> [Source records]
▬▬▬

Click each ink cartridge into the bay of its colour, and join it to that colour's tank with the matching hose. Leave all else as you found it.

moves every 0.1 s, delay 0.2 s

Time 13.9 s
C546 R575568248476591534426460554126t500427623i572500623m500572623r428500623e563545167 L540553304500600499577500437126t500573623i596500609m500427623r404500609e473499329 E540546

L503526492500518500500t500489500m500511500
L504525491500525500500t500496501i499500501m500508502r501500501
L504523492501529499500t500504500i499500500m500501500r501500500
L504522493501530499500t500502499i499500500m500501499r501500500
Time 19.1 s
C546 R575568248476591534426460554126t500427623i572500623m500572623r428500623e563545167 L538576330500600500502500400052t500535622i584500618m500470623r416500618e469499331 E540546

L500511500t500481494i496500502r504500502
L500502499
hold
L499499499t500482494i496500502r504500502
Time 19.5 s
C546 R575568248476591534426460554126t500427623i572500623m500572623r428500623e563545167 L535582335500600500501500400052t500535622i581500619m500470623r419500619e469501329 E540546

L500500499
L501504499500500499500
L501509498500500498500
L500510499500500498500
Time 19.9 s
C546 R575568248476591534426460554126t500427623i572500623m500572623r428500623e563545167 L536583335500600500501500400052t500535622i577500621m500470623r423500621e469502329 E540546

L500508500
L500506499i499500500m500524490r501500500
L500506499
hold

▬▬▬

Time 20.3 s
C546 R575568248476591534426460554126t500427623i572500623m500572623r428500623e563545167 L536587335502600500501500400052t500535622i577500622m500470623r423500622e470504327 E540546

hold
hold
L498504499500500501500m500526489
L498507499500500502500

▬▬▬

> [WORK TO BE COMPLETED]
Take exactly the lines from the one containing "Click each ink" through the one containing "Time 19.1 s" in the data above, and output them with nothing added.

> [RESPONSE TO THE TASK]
Click each ink cartridge into the bay of its colour, and join it to that colour's tank with the matching hose. Leave all else as you found it.

moves every 0.1 s, delay 0.2 s

Time 13.9 s
C546 R575568248476591534426460554126t500427623i572500623m500572623r428500623e563545167 L540553304500600499577500437126t500573623i596500609m500427623r404500609e473499329 E540546

L503526492500518500500t500489500m500511500
L504525491500525500500t500496501i499500501m500508502r501500501
L504523492501529499500t500504500i499500500m500501500r501500500
L504522493501530499500t500502499i499500500m500501499r501500500
Time 19.1 s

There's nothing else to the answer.